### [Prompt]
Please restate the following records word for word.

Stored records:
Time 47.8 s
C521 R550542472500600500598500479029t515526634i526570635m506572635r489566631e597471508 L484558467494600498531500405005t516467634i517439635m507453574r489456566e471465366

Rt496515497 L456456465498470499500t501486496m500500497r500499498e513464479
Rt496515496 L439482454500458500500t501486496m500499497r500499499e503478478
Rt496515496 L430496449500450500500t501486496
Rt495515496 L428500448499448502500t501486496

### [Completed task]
Time 47.8 s
C521 R550542472500600500598500479029t515526634i526570635m506572635r489566631e597471508 L484558467494600498531500405005t516467634i517439635m507453574r489456566e471465366

Rt496515497 L456456465498470499500t501486496m500500497r500499498e513464479
Rt496515496 L439482454500458500500t501486496m500499497r500499499e503478478
Rt496515496 L430496449500450500500t501486496
Rt495515496 L428500448499448502500t501486496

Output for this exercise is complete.